L'invalidation de cet article pour des raisons formelles s'impose naturellement aux pouvoirs publics. On peut cependant s'interroger sur le cheminement du raisonnement suivi, car l'article en cause tendait à modifier l'article 83 de la loi de financement pour 2007, elle-même transmise en son temps au Conseil constitutionnel qui n'avait alors rien trouvé à redire sur la présence d'un tel dispositif dans un projet de loi de financement. Pourtant, par la même décision 11 ( * ) , il jugeait que neuf articles ne relevaient pas du domaine des lois de financement de la sécurité sociale et les censurait en conséquence ; l'article 83 n'en faisait pas partie...
Les conséquences de cette invalidation ont dû être assumées dans l'extrême urgence. Xavier Bertrand, ministre du travail, de l'emploi et de la santé, et Nora Berra, secrétaire d'Etat à la santé, ont été contraints de signer et d'adresser aux hôpitaux une « instruction », succincte et édifiante, dont la portée juridique est pour le moins limitée.

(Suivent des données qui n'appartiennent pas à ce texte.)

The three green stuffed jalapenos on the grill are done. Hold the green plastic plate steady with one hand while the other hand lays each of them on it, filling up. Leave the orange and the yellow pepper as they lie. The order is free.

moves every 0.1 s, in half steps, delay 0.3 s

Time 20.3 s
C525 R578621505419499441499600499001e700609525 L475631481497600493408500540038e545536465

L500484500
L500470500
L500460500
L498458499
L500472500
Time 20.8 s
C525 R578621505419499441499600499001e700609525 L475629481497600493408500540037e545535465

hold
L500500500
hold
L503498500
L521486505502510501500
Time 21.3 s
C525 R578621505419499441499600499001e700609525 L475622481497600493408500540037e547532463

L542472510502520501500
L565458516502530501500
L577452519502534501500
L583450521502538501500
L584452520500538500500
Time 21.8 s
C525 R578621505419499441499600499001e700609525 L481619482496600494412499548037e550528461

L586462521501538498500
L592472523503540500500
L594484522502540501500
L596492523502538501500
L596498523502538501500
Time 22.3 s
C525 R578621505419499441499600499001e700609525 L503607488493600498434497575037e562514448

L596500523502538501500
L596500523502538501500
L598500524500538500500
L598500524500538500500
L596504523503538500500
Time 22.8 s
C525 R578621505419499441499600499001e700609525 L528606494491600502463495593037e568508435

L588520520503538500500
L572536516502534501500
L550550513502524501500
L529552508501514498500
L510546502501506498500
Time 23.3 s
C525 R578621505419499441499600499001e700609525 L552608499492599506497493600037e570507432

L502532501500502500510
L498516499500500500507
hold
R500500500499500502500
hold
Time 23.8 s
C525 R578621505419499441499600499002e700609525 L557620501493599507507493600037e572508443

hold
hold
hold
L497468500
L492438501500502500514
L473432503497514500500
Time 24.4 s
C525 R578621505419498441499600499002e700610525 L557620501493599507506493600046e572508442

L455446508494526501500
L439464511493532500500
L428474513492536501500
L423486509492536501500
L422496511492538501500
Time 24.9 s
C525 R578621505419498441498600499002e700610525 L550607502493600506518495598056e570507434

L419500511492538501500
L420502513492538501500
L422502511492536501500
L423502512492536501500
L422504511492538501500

Instruction n° DGOS/RH2/2011/478 du 21
décembre 2011
L'article 83 de la loi n° 2006-1640 du 21 décembre 2006 de financement de la sécurité sociale pour 2007 a fixé au 31 décembre 2011 la date au-delà de laquelle les médecins et les chirurgiens-dentistes à diplôme hors Union européenne ne peuvent plus exercer dans les établissements publics de santé s'ils n'ont pas satisfait aux épreuves de vérification des connaissances de la procédure d'autorisation d'exercice. Pour ne pas fragiliser la continuité du fonctionnement des établissements publics de santé, qui dépend en partie de ces praticiens, en particulier dans les établissements confrontés à d'importantes difficultés de recrutement de personnel médical, un vecteur législatif permettant de sécuriser leur situation comme celle des établissements employeurs sera proposé dans les meilleurs délais en lien avec les parlementaires. Dans cette attente, les médecins et chirurgiens-dentistes titulaires de diplômes hors Union européenne, recrutés avant le 3 août 2010 [...] et exerçant dans les statuts de praticien attaché associé, d'assistant associé ou de faisant fonction d'interne peuvent poursuivre leurs fonctions après le 31 décembre 2011 . [...] Afin de permettre le paiement de la rémunération de ces praticiens, il est demandé aux chefs des établissements publics de santé de prendre, après consultation de leur directoire et pour la période transitoire, une décision formelle de maintien de la rémunération des praticiens concernés. Cette décision sera communiquée à leur comptable public à titre de pièce justificative des dépenses hospitalières correspondantes. |
A noter que cette instruction ne concerne pas les établissements privés à but non lucratif ; la situation juridique des praticiens concernés y est donc encore plus fragile que dans les hôpitaux, officiellement « couverts » par le ministre.
* 11 Décision n° 2006-544 DC du 14 décembre 2006.